SmartFridgeAddOn

My Computer Engineering undergraduate capstone project epitomized the Engineering Design Process that spanned over two semesters, consisting of a full semester dedicated to the research phase, and another full semester for the implementation. Our objective was to design an add-on package for existing fridges through an easy to install hardware rig coupled with an intelligent cloud-based analysis software that could turn any fridge into a 'smart' one.

Credits to my capstone group members: @vargheserg, @Brian-kyoudong-lee, @ashwin2310

Architecture of our device & system:

Demo image of our device in a cooler (for proof of concept):

Demo video of our device in a cooler (for proof of concept):

(note: still image detection can be seen in this video here by the LED flash as the door closes)

SmartFridgeAddOn_mov.mov

TLDR/Features

• This project exhibits an add-on gadget that makes any ordinary smart
• Software
  • Web Application -> a web application that allows the user to view & count detected ingredients, in addition to view recipe recommendations -- built through React + Firebase Auth + Firestore cloud firestore database (Web application github)
  • Flask server -> a flask server that lives on the device that is used to register and deregister fridges for users
    • Once registered, you can access your fridge from anywhere
  • Still image capture script -> a script that captures a still image and feeds this information to Firebase
    • Smart image capture (when the fridge door closes) via still image object detection through Luxonis SDK
  • Bash scripts -> scripts that allow the Flask server and the still image detecting process to commence on startup and graciously exit
• Machine Learning -> a custom-trained YOLOv7 model to detect and count ingredients
  • Custom & manually labelled datasets of 6 ingredients with 6000 images in total (over 19,000 labels) including Oranges, Apples, Tomatoes, Strawberries, Green Peppers, Red Peppers
  • Four ingredients (Oranges, Apples, Tomatoes, Strawberries) boast an average precision of 90% when trained on the state-of-the-art YOLOv7 model
  • On-device ML model deployment (able to deploy a 300MB YOLOv7 model on a Raspberry Pi 2 W)
• Hardware -> boasts a low-powered device that can run large Neural Networks on-device
  • Boasts a low-powered embedded system, featuring a Raspberry Pi Zero 2 W for minimal power consumption (5.4 Watts) & minimal RAM (512 MB)
  • An Oak-D-Lite camera for on-device Neural Network inferencing and custom-built pipelines
  • A light sensor and an LED for a "smart" image capture functionality
  • Cloud-centralized system, no bluetooth required
  • Initial registration done on LAN
• Mechanical -> 2 custom made mounts for the fridge door
• Team Organization
  • Team was generally organized through the following tools:
    • Gantt chart
    • Jira

Overview

Technologies utilizing the Internet of Things (IoT) have been exponentially growing in the technological market over the past several years. Research has shown that businesses who use IoT technologies have starkly increased from 13 percent all the way back in 2014 to approximately 25 percent in 2017 [17]. The IoT market is anticipated to grow from approximately US$ 483.28 billion in 2022 to US$ 2.2 trillion by 2028 [19]. The rising prominence of both IoT and machine learning has enabled us to apply these technological advances to fridges, and our project proposes to make fridges “smart” through a portable device that can easily attach to the fridge with intelligent cloud processing.

This Smart-Fridge Add-on proposes a system that involves a customer facing web application, allowing the user to track ingredients within their fridge, as well as a Raspberry Pi device connected to a camera that allows still image object detection. This device boasts a state-of-the-art object detection model—built on the YOLOv7 (Pytorch) model—and trained using custom built datasets, engineered in-house for optimal performance. The machine learning model is currently capable of detecting ten objects—Apples, Oranges, Tomatoes, Strawberries, Green Peppers, Red Peppers, Bread, Eggs, Lemons, Bananas. The ML model not only detects each image but is able to produce a count of each object, a supplementary feature that will greatly aid in constructing recipes and recipe suggestions.
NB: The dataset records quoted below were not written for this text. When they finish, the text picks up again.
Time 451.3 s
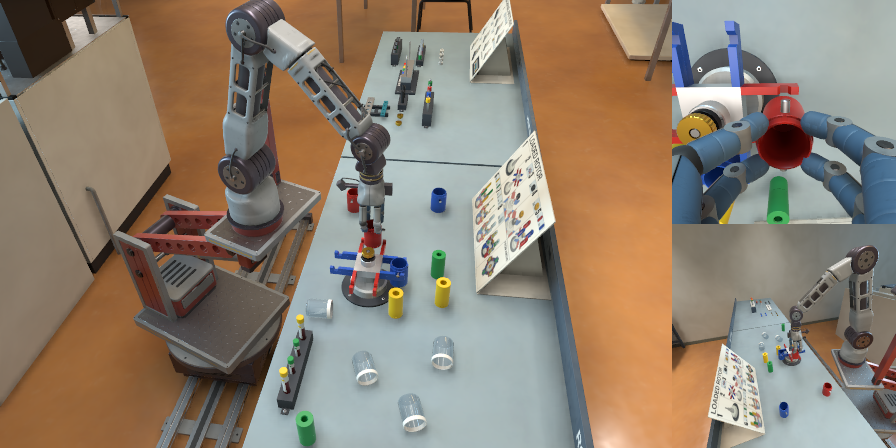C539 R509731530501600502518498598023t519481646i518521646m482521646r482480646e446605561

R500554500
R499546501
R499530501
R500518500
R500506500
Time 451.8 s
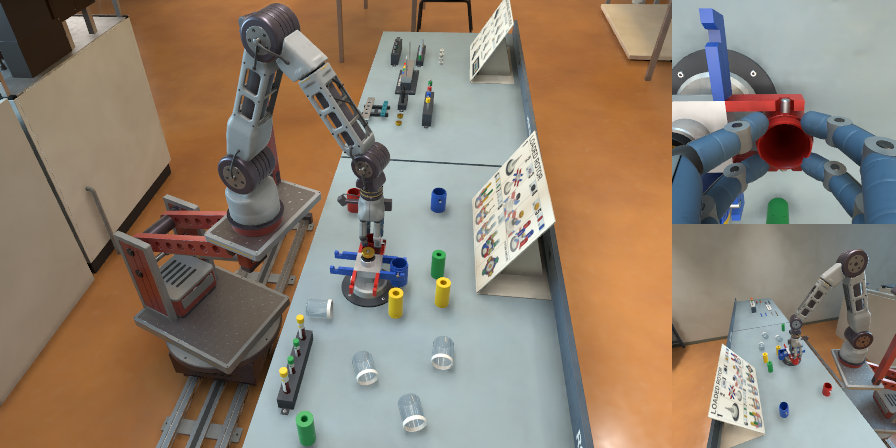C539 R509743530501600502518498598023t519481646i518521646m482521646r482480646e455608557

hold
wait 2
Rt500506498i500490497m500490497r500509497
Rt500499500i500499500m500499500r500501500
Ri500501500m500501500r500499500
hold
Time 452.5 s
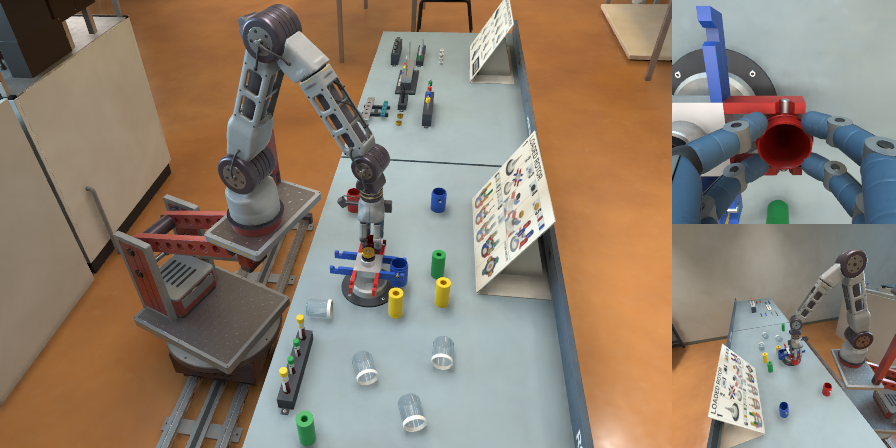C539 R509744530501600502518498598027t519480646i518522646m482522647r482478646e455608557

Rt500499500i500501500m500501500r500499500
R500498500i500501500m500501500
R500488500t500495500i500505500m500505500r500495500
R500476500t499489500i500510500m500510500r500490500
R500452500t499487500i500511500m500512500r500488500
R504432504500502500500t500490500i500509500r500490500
The Smart-Fridge Add-on also provides a seamless flow with the device being able to initially register itself through local Wi-fi with a specific user on the web application. Shortly after the registration, the device becomes equipped with the capability to perform object detection and dispatch these detected objects to the cloud-deployed database. The web application will then harmoniously update to reflect the database changes on the user-interface.

This project also introduces a novel method to capture objects within the fridge. Instead of real-time object detection that occurs perpetually, creating an unnecessarily large chunk of useless data as well as consuming substantially more power, the Smart-Fridge Add-on will only capture still images and perform object detection on those still images, and only when the fridge’s door is closed. This was implemented using a light sensor and an LED placed near the device, as well as custom developed Python scripts detecting lighting conditions and performing still capture using that.

With this simple cloud-based contraption, the end user will be able to coherently turn a normal fridge into a fridge inventory tracker, a recipe constructor, a recipe recommender, a remote fridge monitor, and much more.

Technical Design

Machine Learning

Tools utilized:

• Roboflow
• Google Colab
• Python
• Pytorch
• Yolov7
• FiftyOne

Machine Learning Model Choice

Although initially YOLOv5 was chosen to be the detection algorithm of choice, the decision was later modified to adopt YOLOv7 as the primary training algorithm due to the higher level of accuracy (higher AP values) and its increased speed (image processing at 155 frames per second as opposed to baseline YOLO’s 45 fps). This model also adopts similar characteristics from the previous generations of the YOLO family and the improvements are present in the backend, thereby making the transition from YOLOv5 to YOLOv7 a seamless process. In terms of testing, the process remains exactly the same, with just an improvement in precision and computation.
The key improvement for YOLOv7 comes from the use of a new loss function (focal loss). From previous iterations utilizing a standard cross-entropy loss function, this new loss function improves detection of small objects as well-classified examples are down-weighted and the harder examples are given a greater level of emphasis. The image processing is also done at a higher resolution (608 x 608 pixels) when compared to a previous iteration such as YOLOv3 (416 x 416 pixels). This increased resolution also drastically helps the newer model to detect smaller objects with higher accuracy [15]. The following two images below show the layer aggression scheme and the speed improvements for YOLOv7

Datasets

For this project, training the datasets in the YOLOv7 Pytorch format needed to first be backed by the creation of a manual dataset. Finding open source and available datasets turned out to be infeasible due to the presence of too many uncontrollable variables. Creation of a manual datasets allows for a much more streamlined training and inference process, allowing adjustments for a specific use case. Specific rules were created for collecting, compiling and verifying datasets, they are as follows: Rules for dataset collection:

1. No groups - All individual ingredients (ie. an orange) must be labeled in each image
2. Sliced ingredients (ie. half an orange, peeled orange) do not count as an orange (so far)
3. Approximately 800-1500 images must be collected per ingredient
4. Approximately 0-10% of background images (with no ingredients) must be within each dataset

The method used to collect datasets was one that involved Roboflow utilizing Roboflow for the entire data collection and labelling process, as well as using it to export data to the relevant format (in our case PyTorch YOLOv7).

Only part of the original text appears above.